Physio Performance hosts inaugural Black Hills Student Athlete Performance Combine

Physio Performance, the official strength and conditioning partner for Black Hills Surgical Hospital Sports Medicine, held its first Black Hills Student Athlete Performance Combine at Sioux Park Wednesday.

RAPID CITY, S.D. — Often when training, athletes look for benchmarks to measure improvement over time.
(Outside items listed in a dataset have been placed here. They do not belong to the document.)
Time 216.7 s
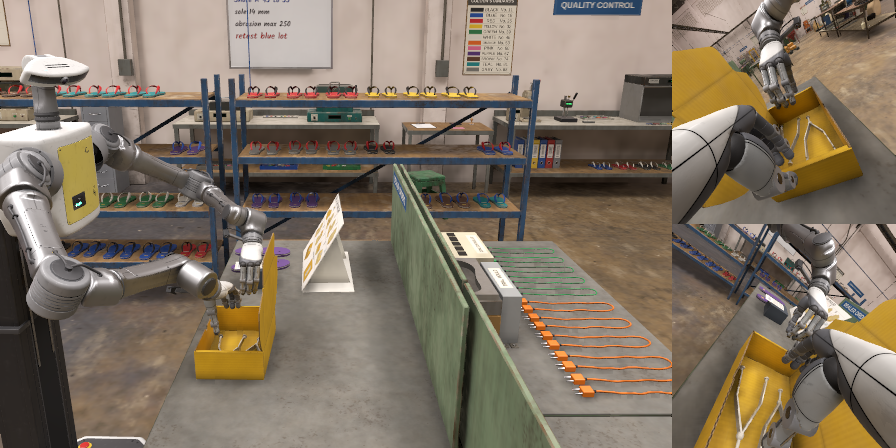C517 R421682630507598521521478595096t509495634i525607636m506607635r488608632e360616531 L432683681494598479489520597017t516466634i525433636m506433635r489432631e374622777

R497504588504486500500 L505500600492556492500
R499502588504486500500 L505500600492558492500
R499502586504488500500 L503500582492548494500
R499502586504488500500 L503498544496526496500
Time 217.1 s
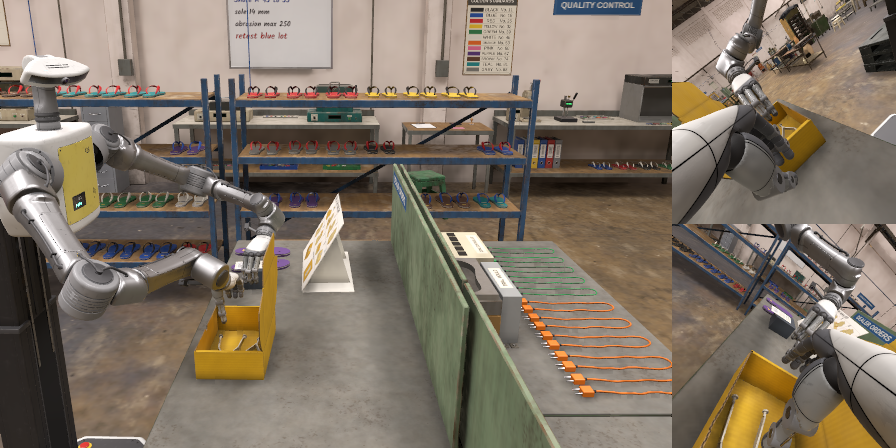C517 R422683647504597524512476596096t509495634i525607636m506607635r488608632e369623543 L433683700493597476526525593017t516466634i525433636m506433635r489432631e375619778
It’s the first step in trying to find where you can build from.

With the first Black Hills Student Athlete Performance Combine Black Hills area middle and high school athletes were given that chance.
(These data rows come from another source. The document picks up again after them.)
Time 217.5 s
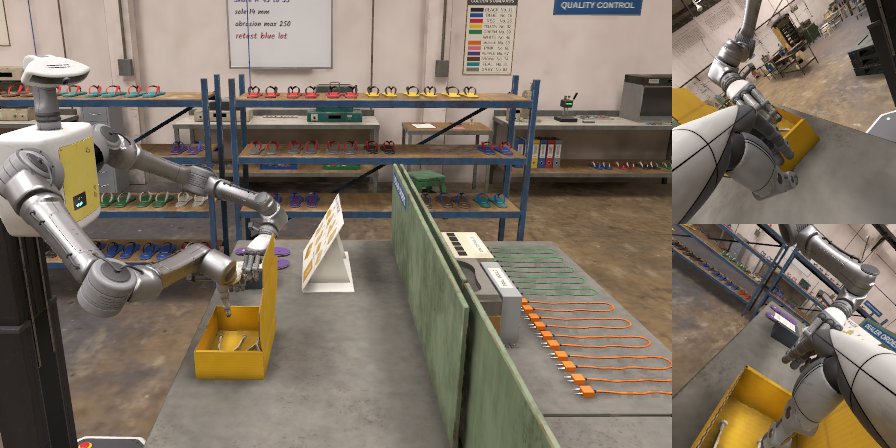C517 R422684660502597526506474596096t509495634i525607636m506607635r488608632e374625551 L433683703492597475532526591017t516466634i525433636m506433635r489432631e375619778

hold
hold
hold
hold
The combine, held at Sioux Park in Rapid City, featured a host of drills including broad and verticals jumps, the 40 yard dash and medicine ball throws.

“What we’re trying to do when we implement any of these drills and these tests and assessments is give them a baseline, see how these kids are moving, what level are they at athletically and then using that data to track along their way,” said Tyler Simmons, the Director of Training and Community Engagement at Physio Performance in Rapid City.

These trainers of Physio Performance, who is the official putting these young athletes through the ringer.

Student Athlete Combine 7

The trainers say it’s the best way to train safe – instead of comparing a student’s ability to what they see on Instagram or Twitter.

“That’s one challenge that we have is just kind of rein them in a little bit, it’s cool that they’re so eager to get better, it’s just we gotta find the right path to do that,” said Isaac Langi, an Assistant Strength and Conditioning Coach at Physio Performance.

Some may say that it’s too early for these kids to be training like this but Simmons says that the athletes can train straight out of the womb. Ya, that’s right – but only if they have the correct training regimen and coach.

“We’re getting rid of that myth that it’s too early to start,” Simmons said. “It’s how do you train smartly at a younger age.”

The trainers hoping to give a competitive advantage to their athletes, maybe leading to college scholarships, but they also want to pass on lessons that will be used through their entire life.

Lessons that promote healthy living.

“It might mean them playing competitively in college but it also might mean that they learn how to exercise and exhibit healthy behaviors even in their adult life if they don’t go on to compete competitively,” said Dr. Dan Jensen, the President and Founder of Physio Performance.

“Rome wasn’t built overnight and athletes aren’t either,” Langi said.